§5.4 — Multi-Modal Payloads v1.6
Earlier RCAN protocol drafts had JSON-only message payloads. This meant binary data (images, audio, video) had to be transported outside the RCAN trust boundary — breaking the signed-message audit trail. Subsequent revisions add a media_chunks[] field to the message envelope so binary data is hashed and bound to the Ed25519 signature.
hash_sha256 on each chunk. The actual bytes may be stored separately (reference mode) or inline (base64 mode). Either way, the hash in the commitment record is tamper-evident.
media_chunks[] Field Schema
The media_chunks field is an optional array on RCANMessage (top-level envelope, not inside payload). It may contain 1–N chunks.
// RCANMessage envelope extension (v1.6)
{
"id": "uuid",
"type": 10, // e.g. TRAINING_DATA
"payload": { ... },
...
"media_chunks": [ // NEW in v1.6
{
"chunk_id": "uuid-v4", // Required: unique ID for this chunk
"mime_type": "image/jpeg", // Required: RFC 2046 MIME type
"encoding": "base64", // Required: "base64" | "ref"
"hash_sha256": "sha256:4a3f...", // Required: SHA-256 of the raw binary data
"size_bytes": 143872, // Required: byte count of raw binary data
"data_b64": "...", // Required if encoding=="base64"
"ref_url": null, // Required if encoding=="ref"; null otherwise
"ref_expires": null // Unix timestamp: when ref_url becomes invalid
}
]
} Field Reference
| Field | Required | Type | Description |
|---|---|---|---|
chunk_id | ✅ | UUID string | Unique identifier for this media chunk. Referenced in CommitmentRecord. |
mime_type | ✅ | string | RFC 2046 MIME type (e.g. image/jpeg, audio/wav, video/mp4). |
encoding | ✅ | "base64" or "ref" | How the data is delivered: inline or by reference URL. |
hash_sha256 | ✅ | string (sha256:...) | SHA-256 of the raw bytes (before base64). MUST be verified by receiver before use. |
size_bytes | ✅ | integer | Size of the raw binary data in bytes. |
data_b64 | if base64 | string | Base64-encoded binary data. Only present when encoding=="base64". |
ref_url | if ref | string (URL) | Signed URL to fetch the data. Only present when encoding=="ref". |
ref_expires | if ref | integer | Unix timestamp when ref_url expires. Default TTL: 300s (5 min). |
Inline Mode (Base64)
Use inline mode for small binary payloads. The data is embedded directly in the RCAN message JSON as a base64 string.
Size Limit
- Inline mode MUST NOT be used for payloads exceeding 64 KB (65,536 bytes raw data).

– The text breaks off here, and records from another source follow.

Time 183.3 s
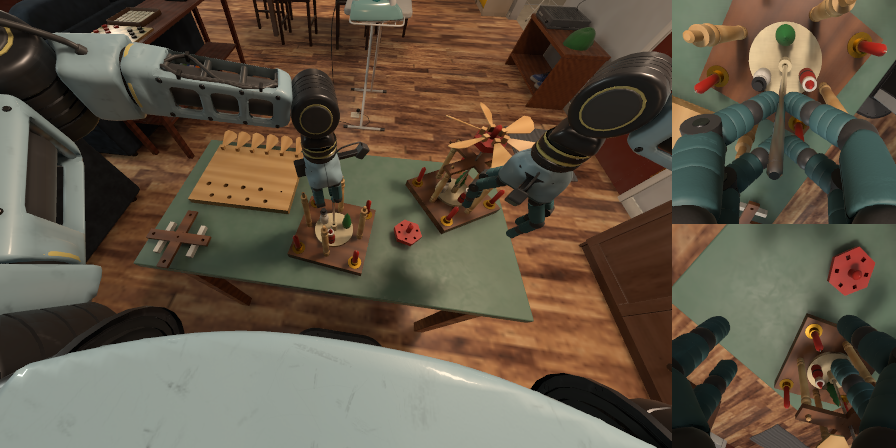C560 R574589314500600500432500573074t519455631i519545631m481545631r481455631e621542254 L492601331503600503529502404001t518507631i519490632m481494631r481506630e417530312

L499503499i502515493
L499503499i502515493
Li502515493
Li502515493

- Base64 encoding overhead: ~33%; a 64 KB binary becomes ~86 KB in the JSON.
- Receivers MUST reject inline chunks where
size_bytes > 65536.
Example: Image Status Response
{
"id": "550e8400-...",
"type": 3, // STATUS
"payload": {
"mode": "active",
"camera_frame": { "chunk_id": "abc-123", "note": "see media_chunks" }
},
"media_chunks": [
{
"chunk_id": "abc-123",
"mime_type": "image/jpeg",
"encoding": "base64",
"hash_sha256": "sha256:9a4f8c...",
"size_bytes": 43520,
"data_b64": "/9j/4AAQSkZJRg..." // Base64-encoded JPEG
}
]
} Receiver Verification
// Receiver MUST verify hash before processing
import hashlib, base64
raw_bytes = base64.b64decode(chunk["data_b64"])
computed = "sha256:" + hashlib.sha256(raw_bytes).hexdigest()

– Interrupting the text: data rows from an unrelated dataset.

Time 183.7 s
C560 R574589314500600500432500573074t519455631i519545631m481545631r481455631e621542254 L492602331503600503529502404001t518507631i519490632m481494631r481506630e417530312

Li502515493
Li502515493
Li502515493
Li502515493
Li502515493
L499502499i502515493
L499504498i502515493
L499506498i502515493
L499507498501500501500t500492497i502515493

assert computed == chunk["hash_sha256"], "Media chunk hash mismatch — reject" Reference Mode (ref_url)
Use reference mode for large payloads. The RCAN message carries only the hash and a signed URL; the actual bytes are fetched separately by the receiver.
Signed URL Generation
The sending robot generates a signed URL using HMAC-SHA256 over the chunk content:
// Signed URL format
GET /api/v1/media/{chunk_id}?expires={unix_ts}&sig={hmac_hex}
// HMAC key: derived from robot's Ed25519 private key (first 32 bytes)
// HMAC message: "GET:/api/v1/media/{chunk_id}:{expires}"
// Default TTL: 300 seconds (5 minutes)
// Example ref_url:
"ref_url": "https://robot-042.local/api/v1/media/abc-123?expires=1741003900&sig=4a3f8c..." Size Limits by Transport
| Transport | Max Size (Reference Mode) | Notes |
|---|---|---|
| RCAN-HTTP | 64 MB | HTTPS fetch; robot must serve the media endpoint |
| RCAN-Compact | 512 KB | Media must be fetched via HTTP; ref_url in compact message |
| RCAN-Minimal | Not supported | No media chunks in 32-byte minimal frames |
Robot Media Endpoint
// Required endpoint (v1.6 multi-modal robots):
GET /api/v1/media/{chunk_id}
// Query params:
// expires — Unix timestamp (required when sig present)
// sig — HMAC-SHA256 signature (required)
// Response:
HTTP 200 OK
Content-Type: image/jpeg // mime_type from media_chunks entry
Content-Length: 43520
X-Chunk-Hash: sha256:9a4f8c... // SHA-256 for receiver verification
[binary data]
// Error responses:
HTTP 404 chunk_id not found
HTTP 410 URL expired (expires < now)
HTTP 403 signature invalid CommitmentRecord Extension
Every message with media_chunks MUST extend its CommitmentRecord to include the media hashes. This ensures the audit trail proves exactly what binary data was sent.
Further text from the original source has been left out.